Now both /blog and the post URLs end up in /sitemap-blog-1.xml, with /, /about, etc. staying in the default group's /sitemap-1.xml.

Validation: passing a function for a static path ('/blog': () => [...]) throws at startup — static paths don't take resolvers. Passing an entry without resolve for a dynamic pattern ('/blog/[id]': { group: 'blog' }) warns at startup — without a resolver we don't know which IDs to expand, so the route contributes nothing.

6. Cache (KV adapter)

The full entry list is cached in chunks of maxEntries (default 50K). By default the cache is in-process (a single Map), which is fine for a single server but cold on every restart. Plug in any external store via get/set:

import { kv } from '$lib/server/kv';

createSitemapHandle({
  paths: { ... },
  cache: {
    ttl: 3600, // 1 hour, in seconds
    get: (key) => kv.get(`sitemap:${key}`, 'json'),
    set: (key, value, ttl) =>
      kv.put(`sitemap:${key}`, JSON.stringify(value), { expirationTtl: ttl })
  }
});

The library passes opaque keys (meta, meta:blog, chunk:<version>:1, chunk:<version>:blog:1, …) and serializable JSON values. Each group has its own meta key and its own version, so per-group invalidation only touches that group. Namespace however you like in your adapter. Both get and set are required together; supplying only one is a TypeScript error and a runtime error.

TTL and freshness. ttl is in seconds to match HTTP Cache-Control: max-age, Redis EX, Cloudflare KV expirationTtl, etc. The library bakes an absolute expiresAt into the cached value at write time, so freshness is enforced regardless of whether your storage honors the TTL. Default: 3600 (1 hour). The HTTP Cache-Control: max-age header is set from the same value (clamped at a 60s minimum).

Stale-while-revalidate. By default, a request arriving after ttl has elapsed triggers a blocking rebuild — that request waits for the resolvers to finish. For slow resolvers (a paginated external API) that's a multi-second stall. Set cache.swr (seconds) and instead the stale sitemap is served instantly while the rebuild runs in the background; the request never waits.

createSitemapHandle({
  paths: { ... },
  cache: {
    ttl: 3600,                  // fresh for 1h
    swr: 82800,                 // then serve stale up to 23h more while rebuilding
    get, set
  }
});

Storage keeps each entry for ttl + swr (that sum is the TTL handed to your adapter's set), so a stale copy always exists to serve — and it's also the longest the sitemap stays servable if rebuilds keep failing. On Cloudflare/Vercel the background rebuild is kept alive via the platform's waitUntil; on a long-lived Node server it simply runs after the response. Concurrent stale requests share one rebuild. Omit swr to keep the blocking-rebuild behavior.
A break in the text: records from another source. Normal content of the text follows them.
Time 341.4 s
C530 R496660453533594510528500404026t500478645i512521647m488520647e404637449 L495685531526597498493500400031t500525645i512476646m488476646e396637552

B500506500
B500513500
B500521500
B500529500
This pairs naturally with handle.rebuild() on a cron: the cron keeps the cache fresh, and swr is the safety net that keeps requests fast if a cron tick is ever missed.

Invalidation. Call handle.invalidate() from a CMS webhook, post-deploy hook, or admin endpoint. Pass a group name to invalidate just that group; omit to wipe everything.
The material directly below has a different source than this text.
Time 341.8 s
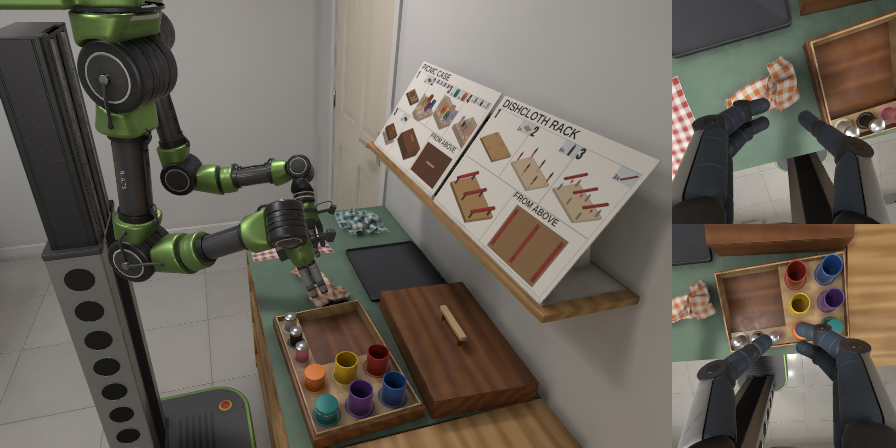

// src/routes/admin/republish/+server.ts
import { handle } from '../../../hooks.server';

export async function POST({ url }) {
  // ?group=blog → only blog rebuilds, other groups stay warm
  // (no query)  → every group invalidated
  const group = url.searchParams.get('group') ?? undefined;
  await handle.invalidate(group);
  return new Response(null, { status: 204 });
}

Per-group invalidation is the right call for content systems where one section changes often (blog) and others rarely (docs, customers). Only the dirty group's resolvers re-run and only its chunks get rewritten — the other groups serve from cache. Unknown group names throw at the call site so typos surface immediately.
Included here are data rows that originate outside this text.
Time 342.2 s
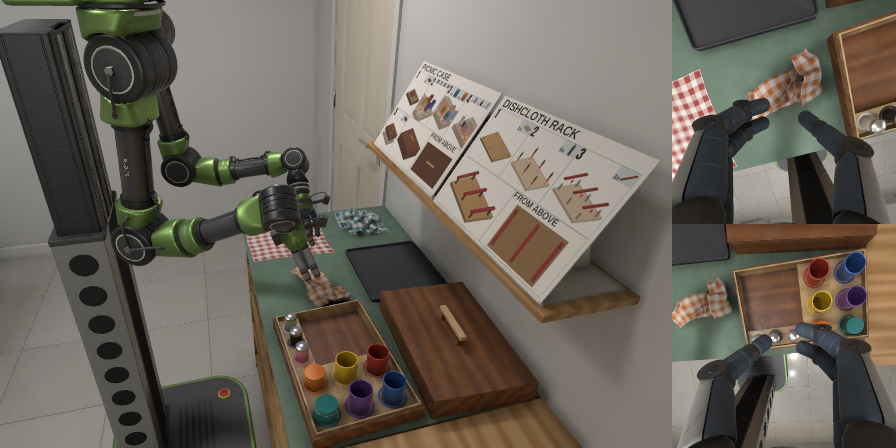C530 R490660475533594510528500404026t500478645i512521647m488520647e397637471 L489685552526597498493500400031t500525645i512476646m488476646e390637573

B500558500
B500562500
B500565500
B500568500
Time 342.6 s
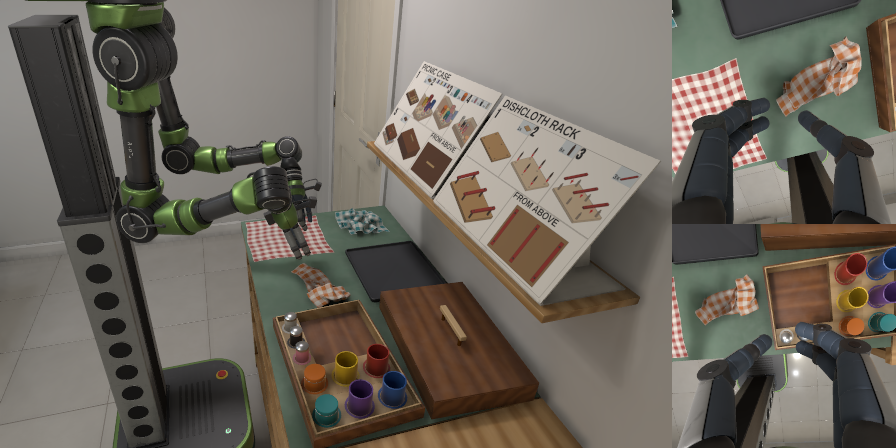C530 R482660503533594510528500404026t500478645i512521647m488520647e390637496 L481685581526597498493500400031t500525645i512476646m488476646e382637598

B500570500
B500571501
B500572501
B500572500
Scheduled rebuilds. invalidate() only marks the cache stale — the next request pays the rebuild cost. When resolvers are slow (a paginated external API like Shopify), that penalty lands on a crawler. handle.rebuild() instead does the work itself, so requests afterwards hit an already-warm cache. Drive it from a cron job hitting a protected endpoint:

// src/routes/api/rebuild-sitemap/+server.ts
import { handle } from '../../../hooks.server';
import { CRON_SECRET } from '$env/static/private';

export async function POST({ request }) {
  if (request.headers.get('authorization') !== `Bearer ${CRON_SECRET}`) {
    return new Response('Unauthorized', { status: 401 });
  }
  await handle.rebuild();           // throws → 500 → your cron monitor alerts
  return new Response(null, { status: 204 });
}

rebuild() runs without a request, so it can't infer the origin — set config.siteUrl, or pass { siteUrl }. Pass { group } to rebuild a single group; omit it to rebuild all. It rejects with an AggregateError if any group's resolvers throw, but groups that succeeded are still committed — a failed rebuild never corrupts or empties the cache.

rebuild() is only useful with an external cache adapter: the in-process cache isn't shared across serverless instances, so a cron-warmed in-memory cache wouldn't reach the instances serving requests.

7. i18n

Pass an i18n config (the same shape as @plcharriere/svelte-i18n) and every URL gets expanded across your locales.

createSitemapHandle({
  paths: { ... },
  i18n: {
    mode: 'path',
    defaultLocale: 'en',
    locales: {
      en: {},
      fr: {},
      de: {}
    }
  }
});

If you already use @plcharriere/svelte-i18n, pass the same config object — the sitemap library reads only mode, defaultLocale, and locales[code].domains, ignoring everything else.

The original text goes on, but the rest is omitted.